Pour casser le blocus, qui prit effet en 1862, le Sud dévoila une nouvelle arme, le Merrimack, frégate à vapeur abandonnée par l'Union que les confédérés recouvrirent de feuilles de blindage métallique pour le convertir en un cuirassé capable de détruire la marine nordiste. Le 8 mars 1862, le Merrimack (rebaptisé le Virginie) quitta le port de Norfolk (Virginie) pour atteindre Hampton Roads où il coula facilement deux vaisseaux nordistes. Ce fut une brillante démonstration de la supériorité des cuirassés sur les bateaux de bois devenus obsolètes. Toutefois, lorsque le Merrimack réapparut le lendemain, il rencontra un tout nouveau navire nordiste, le Monitor. Il s'ensuivit une bataille spectaculaire qui dura plusieurs heures pendant lesquelles aucun des cuirassés ne subit de graves dommages ni ne remporta de victoire décisive.
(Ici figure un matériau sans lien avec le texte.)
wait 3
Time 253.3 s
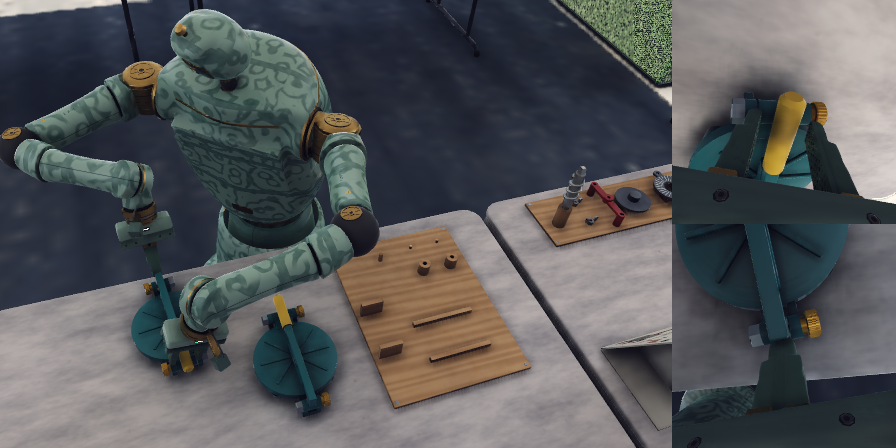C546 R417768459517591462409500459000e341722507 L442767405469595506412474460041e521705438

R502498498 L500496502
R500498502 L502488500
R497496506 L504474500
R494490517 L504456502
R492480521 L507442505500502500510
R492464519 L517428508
Tout au long de la guerre, la marine nordiste mena d'importantes opérations pour soutenir l'armée. En 1861, des opérations conjointes protégèrent les têtes de pont de Hatteras Inlet (Caroline du Nord) et de Port Royal (Caroline du Sud). La prise de Fort Henry en février 1862 et la chute de La Nouvelle-Orléans le 1er mai, toutes deux obtenues avec une aide navale importante, permirent à l'Union de contrôler les fleuves Mississippi et Tennessee.
Bien que le Sud manquât d'une marine importante, les raiders confédérés menèrent plusieurs combats maritimes dans diverses parties du monde contre les navires marchands de l'Union. Celui qui infligea le plus de dommages fut l'Alabama, construit en Angleterre.
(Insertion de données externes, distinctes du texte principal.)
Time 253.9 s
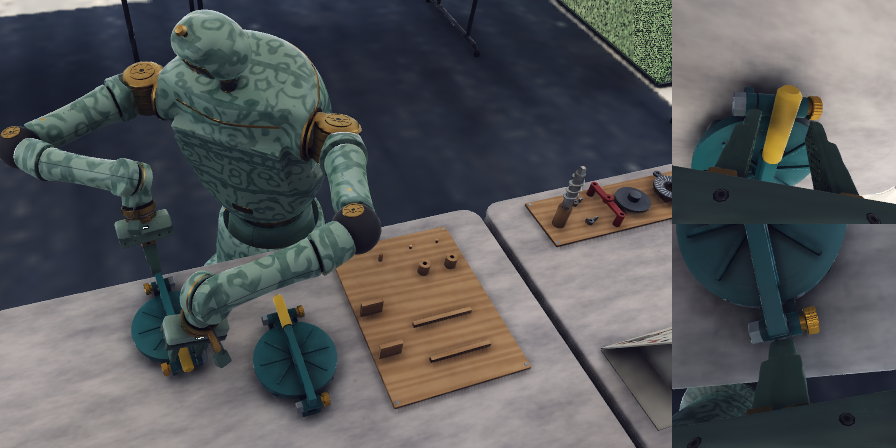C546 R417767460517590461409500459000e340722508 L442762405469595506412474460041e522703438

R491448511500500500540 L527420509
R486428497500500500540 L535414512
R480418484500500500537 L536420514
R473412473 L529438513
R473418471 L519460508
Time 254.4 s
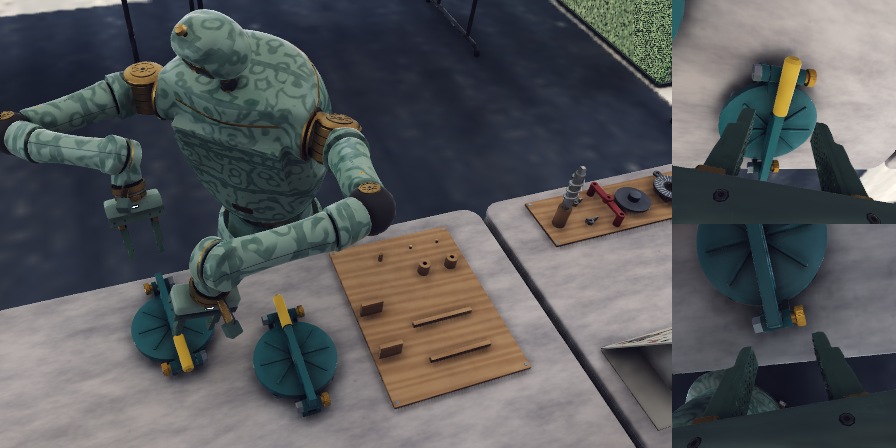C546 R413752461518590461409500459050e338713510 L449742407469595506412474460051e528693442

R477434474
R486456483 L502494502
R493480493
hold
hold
| 10. | Les relations avec l'étranger |
Pour rendre son choix d'indépendance crédible, la Confédération attendait une reconnaissance et un soutien de l'étranger, en particulier des deux grandes puissances européennes, le Royaume-Uni et la France. Cette confiance reposait, pour une grande partie, sur le fait que ces deux nations dépendaient du coton sudiste pour leurs industries textiles. L'Angleterre, par exemple, importait 75 p. 100 de son coton du sud des États-Unis. Alors que le commerce était mis en danger par le blocus naval de l'Union, les confédérés comptaient sur une intervention européenne en leur faveur.
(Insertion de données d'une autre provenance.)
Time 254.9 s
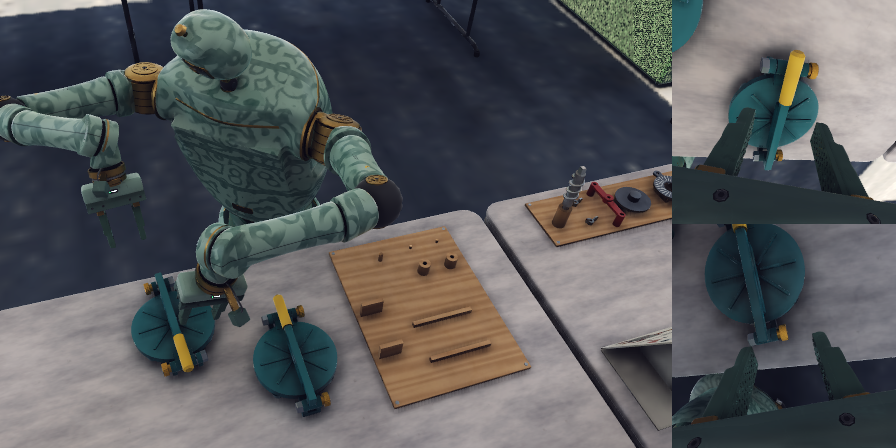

En 1861, la déclaration officielle de neutralité du Royaume-Uni et de la France dans la guerre de Sécession signifiait que la Confédération était reconnue comme puissance belligérante. Cette déclaration encouragea le Sud alors qu'elle suscita une vive protestation de la part de l'administration Lincoln. Quand deux représentants confédérés furent arrêtés par les autorités de l'Union sur un navire à vapeur britannique, le Trent, en 1861, Lincoln les relâcha suite aux pressions exercées par les Britanniques. En 1863, en revanche, l'ancienne métropole accepta d'interdire la construction de navires de guerre confédérés dans les chantiers navals britanniques.
La « diplomatie du coton » de la Confédération fut minée de plusieurs façons. Avant la déclaration de guerre, les fabricants de textile britanniques avaient stocké de grandes quantités de coton. Le Royaume-Uni et le nord des États-Unis, par ailleurs, étaient engagés dans un commerce réciproque très profitable, l'Union achetant des armes et des produits finis et le Royaume-Uni achetant le blé nordiste. Finalement, avec la proclamation d'émancipation, l'opinion publique à l'étranger soutint fermement la cause de l'Union. Tout cela, ajouté au tournant que prit la guerre après 1863, voua à l'échec la demande de reconnaissance et d'intervention étrangères que faisait la Confédération.